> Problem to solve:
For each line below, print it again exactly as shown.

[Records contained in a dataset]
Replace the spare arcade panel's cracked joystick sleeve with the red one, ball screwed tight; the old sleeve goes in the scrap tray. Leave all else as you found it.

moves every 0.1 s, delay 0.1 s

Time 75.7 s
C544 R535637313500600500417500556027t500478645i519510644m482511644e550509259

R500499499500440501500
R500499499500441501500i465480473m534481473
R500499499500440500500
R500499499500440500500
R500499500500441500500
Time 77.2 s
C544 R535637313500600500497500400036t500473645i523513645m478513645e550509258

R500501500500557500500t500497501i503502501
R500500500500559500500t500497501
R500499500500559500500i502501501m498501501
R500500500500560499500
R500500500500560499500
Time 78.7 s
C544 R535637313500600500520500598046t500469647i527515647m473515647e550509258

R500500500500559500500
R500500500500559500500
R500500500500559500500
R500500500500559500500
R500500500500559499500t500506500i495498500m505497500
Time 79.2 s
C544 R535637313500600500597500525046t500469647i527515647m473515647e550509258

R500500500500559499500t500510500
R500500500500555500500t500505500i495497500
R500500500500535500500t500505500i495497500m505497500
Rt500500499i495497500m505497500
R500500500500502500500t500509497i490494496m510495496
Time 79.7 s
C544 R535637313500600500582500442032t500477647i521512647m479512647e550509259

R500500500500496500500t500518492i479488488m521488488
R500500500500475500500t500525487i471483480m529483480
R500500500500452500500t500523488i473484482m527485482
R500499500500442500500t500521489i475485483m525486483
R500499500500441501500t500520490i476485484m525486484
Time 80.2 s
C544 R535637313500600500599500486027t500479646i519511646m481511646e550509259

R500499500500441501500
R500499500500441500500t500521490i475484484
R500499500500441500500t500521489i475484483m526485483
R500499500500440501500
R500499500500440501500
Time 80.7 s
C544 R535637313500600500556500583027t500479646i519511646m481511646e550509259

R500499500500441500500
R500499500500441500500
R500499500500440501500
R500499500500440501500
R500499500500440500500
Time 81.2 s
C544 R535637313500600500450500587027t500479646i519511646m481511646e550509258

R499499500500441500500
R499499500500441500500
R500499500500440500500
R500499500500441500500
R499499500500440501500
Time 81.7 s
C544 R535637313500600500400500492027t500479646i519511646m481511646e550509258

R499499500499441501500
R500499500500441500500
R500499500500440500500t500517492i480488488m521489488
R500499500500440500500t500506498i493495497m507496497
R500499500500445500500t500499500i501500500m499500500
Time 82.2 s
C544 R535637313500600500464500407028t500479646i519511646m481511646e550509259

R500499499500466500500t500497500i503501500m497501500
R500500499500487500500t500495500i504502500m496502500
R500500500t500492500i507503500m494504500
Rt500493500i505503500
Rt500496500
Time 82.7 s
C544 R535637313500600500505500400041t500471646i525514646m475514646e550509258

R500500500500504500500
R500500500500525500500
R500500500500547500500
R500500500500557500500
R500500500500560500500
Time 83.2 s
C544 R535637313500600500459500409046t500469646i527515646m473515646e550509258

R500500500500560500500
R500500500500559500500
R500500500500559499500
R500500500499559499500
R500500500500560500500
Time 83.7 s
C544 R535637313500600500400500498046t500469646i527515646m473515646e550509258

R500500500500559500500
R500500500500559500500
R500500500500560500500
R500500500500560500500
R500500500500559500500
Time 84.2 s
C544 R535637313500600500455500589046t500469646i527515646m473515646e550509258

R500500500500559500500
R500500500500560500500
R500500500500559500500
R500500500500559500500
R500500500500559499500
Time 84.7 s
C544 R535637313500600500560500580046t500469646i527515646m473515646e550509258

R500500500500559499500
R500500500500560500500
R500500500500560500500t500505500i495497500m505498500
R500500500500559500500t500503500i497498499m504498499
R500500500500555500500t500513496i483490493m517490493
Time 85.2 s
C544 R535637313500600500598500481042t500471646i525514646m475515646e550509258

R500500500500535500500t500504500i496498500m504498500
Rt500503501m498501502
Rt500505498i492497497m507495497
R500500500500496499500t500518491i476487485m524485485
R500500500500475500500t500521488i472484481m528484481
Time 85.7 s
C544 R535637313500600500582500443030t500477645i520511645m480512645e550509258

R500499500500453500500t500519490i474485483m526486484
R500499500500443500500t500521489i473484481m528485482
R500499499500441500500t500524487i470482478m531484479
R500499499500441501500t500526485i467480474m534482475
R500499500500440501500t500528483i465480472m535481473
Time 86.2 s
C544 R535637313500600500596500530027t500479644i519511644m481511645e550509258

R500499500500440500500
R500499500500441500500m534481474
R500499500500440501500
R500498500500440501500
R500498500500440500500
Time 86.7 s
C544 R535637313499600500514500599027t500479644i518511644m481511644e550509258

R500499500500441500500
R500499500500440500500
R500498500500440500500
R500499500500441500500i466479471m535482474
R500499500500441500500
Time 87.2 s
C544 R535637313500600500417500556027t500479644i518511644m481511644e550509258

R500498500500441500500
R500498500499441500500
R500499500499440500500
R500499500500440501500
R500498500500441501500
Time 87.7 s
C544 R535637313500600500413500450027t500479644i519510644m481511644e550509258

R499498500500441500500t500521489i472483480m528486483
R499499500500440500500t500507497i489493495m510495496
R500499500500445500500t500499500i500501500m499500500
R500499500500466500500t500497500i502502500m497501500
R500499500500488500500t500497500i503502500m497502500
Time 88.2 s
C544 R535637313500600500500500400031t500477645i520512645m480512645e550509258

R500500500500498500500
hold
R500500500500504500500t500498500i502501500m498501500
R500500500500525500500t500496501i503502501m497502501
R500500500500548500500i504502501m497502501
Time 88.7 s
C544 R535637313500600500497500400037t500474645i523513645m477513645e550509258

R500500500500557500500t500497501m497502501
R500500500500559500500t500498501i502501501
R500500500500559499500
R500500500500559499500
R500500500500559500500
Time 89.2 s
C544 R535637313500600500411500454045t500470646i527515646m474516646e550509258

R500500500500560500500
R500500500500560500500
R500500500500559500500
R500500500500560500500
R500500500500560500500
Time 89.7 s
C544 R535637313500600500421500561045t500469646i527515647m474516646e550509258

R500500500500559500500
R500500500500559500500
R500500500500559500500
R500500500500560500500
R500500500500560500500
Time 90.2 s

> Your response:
Replace the spare arcade panel's cracked joystick sleeve with the red one, ball screwed tight; the old sleeve goes in the scrap tray. Leave all else as you found it.

moves every 0.1 s, delay 0.1 s

Time 75.7 s
C544 R535637313500600500417500556027t500478645i519510644m482511644e550509259

R500499499500440501500
R500499499500441501500i465480473m534481473
R500499499500440500500
R500499499500440500500
R500499500500441500500
Time 77.2 s
C544 R535637313500600500497500400036t500473645i523513645m478513645e550509258

R500501500500557500500t500497501i503502501
R500500500500559500500t500497501
R500499500500559500500i502501501m498501501
R500500500500560499500
R500500500500560499500
Time 78.7 s
C544 R535637313500600500520500598046t500469647i527515647m473515647e550509258

R500500500500559500500
R500500500500559500500
R500500500500559500500
R500500500500559500500
R500500500500559499500t500506500i495498500m505497500
Time 79.2 s
C544 R535637313500600500597500525046t500469647i527515647m473515647e550509258

R500500500500559499500t500510500
R500500500500555500500t500505500i495497500
R500500500500535500500t500505500i495497500m505497500
Rt500500499i495497500m505497500
R500500500500502500500t500509497i490494496m510495496
Time 79.7 s
C544 R535637313500600500582500442032t500477647i521512647m479512647e550509259

R500500500500496500500t500518492i479488488m521488488
R500500500500475500500t500525487i471483480m529483480
R500500500500452500500t500523488i473484482m527485482
R500499500500442500500t500521489i475485483m525486483
R500499500500441501500t500520490i476485484m525486484
Time 80.2 s
C544 R535637313500600500599500486027t500479646i519511646m481511646e550509259

R500499500500441501500
R500499500500441500500t500521490i475484484
R500499500500441500500t500521489i475484483m526485483
R500499500500440501500
R500499500500440501500
Time 80.7 s
C544 R535637313500600500556500583027t500479646i519511646m481511646e550509259

R500499500500441500500
R500499500500441500500
R500499500500440501500
R500499500500440501500
R500499500500440500500
Time 81.2 s
C544 R535637313500600500450500587027t500479646i519511646m481511646e550509258

R499499500500441500500
R499499500500441500500
R500499500500440500500
R500499500500441500500
R499499500500440501500
Time 81.7 s
C544 R535637313500600500400500492027t500479646i519511646m481511646e550509258

R499499500499441501500
R500499500500441500500
R500499500500440500500t500517492i480488488m521489488
R500499500500440500500t500506498i493495497m507496497
R500499500500445500500t500499500i501500500m499500500
Time 82.2 s
C544 R535637313500600500464500407028t500479646i519511646m481511646e550509259

R500499499500466500500t500497500i503501500m497501500
R500500499500487500500t500495500i504502500m496502500
R500500500t500492500i507503500m494504500
Rt500493500i505503500
Rt500496500
Time 82.7 s
C544 R535637313500600500505500400041t500471646i525514646m475514646e550509258

R500500500500504500500
R500500500500525500500
R500500500500547500500
R500500500500557500500
R500500500500560500500
Time 83.2 s
C544 R535637313500600500459500409046t500469646i527515646m473515646e550509258

R500500500500560500500
R500500500500559500500
R500500500500559499500
R500500500499559499500
R500500500500560500500
Time 83.7 s
C544 R535637313500600500400500498046t500469646i527515646m473515646e550509258

R500500500500559500500
R500500500500559500500
R500500500500560500500
R500500500500560500500
R500500500500559500500
Time 84.2 s
C544 R535637313500600500455500589046t500469646i527515646m473515646e550509258

R500500500500559500500
R500500500500560500500
R500500500500559500500
R500500500500559500500
R500500500500559499500
Time 84.7 s
C544 R535637313500600500560500580046t500469646i527515646m473515646e550509258

R500500500500559499500
R500500500500560500500
R500500500500560500500t500505500i495497500m505498500
R500500500500559500500t500503500i497498499m504498499
R500500500500555500500t500513496i483490493m517490493
Time 85.2 s
C544 R535637313500600500598500481042t500471646i525514646m475515646e550509258

R500500500500535500500t500504500i496498500m504498500
Rt500503501m498501502
Rt500505498i492497497m507495497
R500500500500496499500t500518491i476487485m524485485
R500500500500475500500t500521488i472484481m528484481
Time 85.7 s
C544 R535637313500600500582500443030t500477645i520511645m480512645e550509258

R500499500500453500500t500519490i474485483m526486484
R500499500500443500500t500521489i473484481m528485482
R500499499500441500500t500524487i470482478m531484479
R500499499500441501500t500526485i467480474m534482475
R500499500500440501500t500528483i465480472m535481473
Time 86.2 s
C544 R535637313500600500596500530027t500479644i519511644m481511645e550509258

R500499500500440500500
R500499500500441500500m534481474
R500499500500440501500
R500498500500440501500
R500498500500440500500
Time 86.7 s
C544 R535637313499600500514500599027t500479644i518511644m481511644e550509258

R500499500500441500500
R500499500500440500500
R500498500500440500500
R500499500500441500500i466479471m535482474
R500499500500441500500
Time 87.2 s
C544 R535637313500600500417500556027t500479644i518511644m481511644e550509258

R500498500500441500500
R500498500499441500500
R500499500499440500500
R500499500500440501500
R500498500500441501500
Time 87.7 s
C544 R535637313500600500413500450027t500479644i519510644m481511644e550509258

R499498500500441500500t500521489i472483480m528486483
R499499500500440500500t500507497i489493495m510495496
R500499500500445500500t500499500i500501500m499500500
R500499500500466500500t500497500i502502500m497501500
R500499500500488500500t500497500i503502500m497502500
Time 88.2 s
C544 R535637313500600500500500400031t500477645i520512645m480512645e550509258

R500500500500498500500
hold
R500500500500504500500t500498500i502501500m498501500
R500500500500525500500t500496501i503502501m497502501
R500500500500548500500i504502501m497502501
Time 88.7 s
C544 R535637313500600500497500400037t500474645i523513645m477513645e550509258

R500500500500557500500t500497501m497502501
R500500500500559500500t500498501i502501501
R500500500500559499500
R500500500500559499500
R500500500500559500500
Time 89.2 s
C544 R535637313500600500411500454045t500470646i527515646m474516646e550509258

R500500500500560500500
R500500500500560500500
R500500500500559500500
R500500500500560500500
R500500500500560500500
Time 89.7 s
C544 R535637313500600500421500561045t500469646i527515647m474516646e550509258

R500500500500559500500
R500500500500559500500
R500500500500559500500
R500500500500560500500
R500500500500560500500
Time 90.2 s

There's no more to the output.